USS Passaic (YN-113/AN-87) was a built for the United States Navy during World War II. She was commissioned in March 1945 and spent her entire career in the Pacific Ocean. She was decommissioned in March 1947 and placed in reserve. She was sold to the Dominican Republic in September 1976, as patrol vessel Calderas (P209). As of 2007, Calderas remained active in the Dominican Navy.

== Construction ==
Passaic, the second U.S. Navy ship to be so named, was originally authorized as YN–113; redesignated AN–87 on 17 January 1944; laid down at Leathem D. Smith Shipbuilding Company, Sturgeon Bay, Wisconsin, 25 April 1944; launched 29 June 1944; sponsored by Mrs. Sam H. North; and commissioned 6 March 1945.

== Service history ==
During the final months of World War II, Passaic was assigned to the U.S. Pacific Fleet and rendered valuable supporting action, maintaining and recovering antisubmarine nets in Pacific waters.

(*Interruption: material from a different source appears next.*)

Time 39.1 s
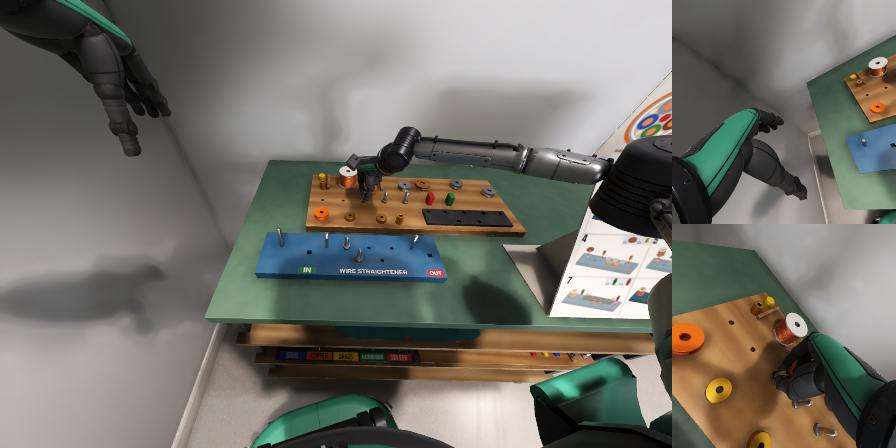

After war-time service, Passaic remained at Pearl Harbor, Hawaii, until 1947, when she reported to San Diego, California. Decommissioning in March, she remained in reserve there until July 1963. She was then transferred to the U.S. Maritime Administration, and laid up at Suisun Bay with the National Defense Reserve Fleet. Passaconaway was transferred to the Dominican Republic in September 1976 as patrol vessel Calderas (P209). As of 2007, the ship remained in active service with the Dominican Navy.